You know, before, what we did, we did not bring money before the issues we had. We could travel without asking for any transport because there were no resources and we did for our own benefit. Like now, if it is now people fighting for their own settlement they cannot now because they say, the question you are asked, 'how much will I be paid?' Now, in the morning I'm a community health worker. There's a meeting in our health centre, you call a person to go there and he is the one who is going to benefit and he asks you, 'how much will I receive?' And I told him, 'when you go to hospital to be treated, you pay or you are being paid?'

Now if you are fighting for your settlement not to be evicted are you supposed to be being paid? Or when you are meeting for the issues that are in your village are you supposed to be paid? No. So when you bring money first everything will go. You won't meet what you want to do if you put money first. But if you bring what you want first money will come after. That's when you will be able to accomplish what you want. And that's what we did. If we had brought the money issue before I could not be in Soweto now.
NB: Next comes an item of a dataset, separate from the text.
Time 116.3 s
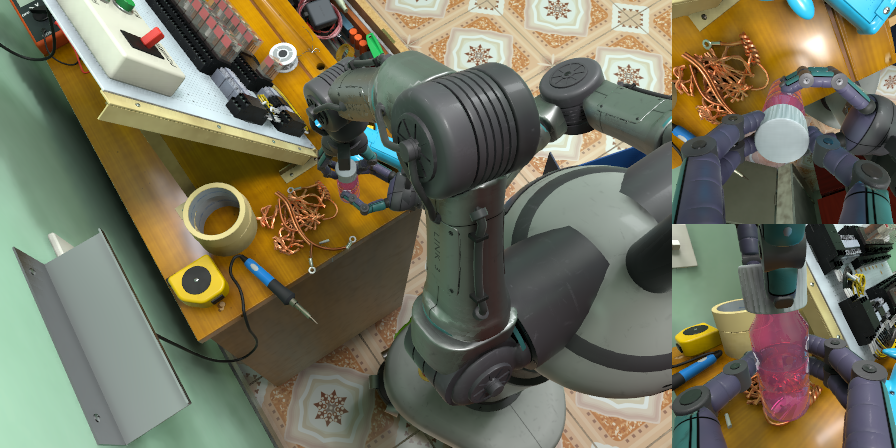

But we said, 'no, it is time to fight for our rights’. Bring your rights first, but if you bring the rights of money here ... Many people know Muungano because of money – ‘I will go to Muungano House, I will be paid a thousand, I will drink tea and have bread’. If you come one week or a month without being paid you'll say, 'I won't go again’. But if you bring your issues before the payment, before any money, you'll be able to do what you want to improve yourself and to improve the others you are fighting for. Because you are a representative of others. Because all the federation members we cannot fit at Muungano House. So who are here are being elected to represent others. If you put the money issue first you cannot be able to accomplish what you have been elected for.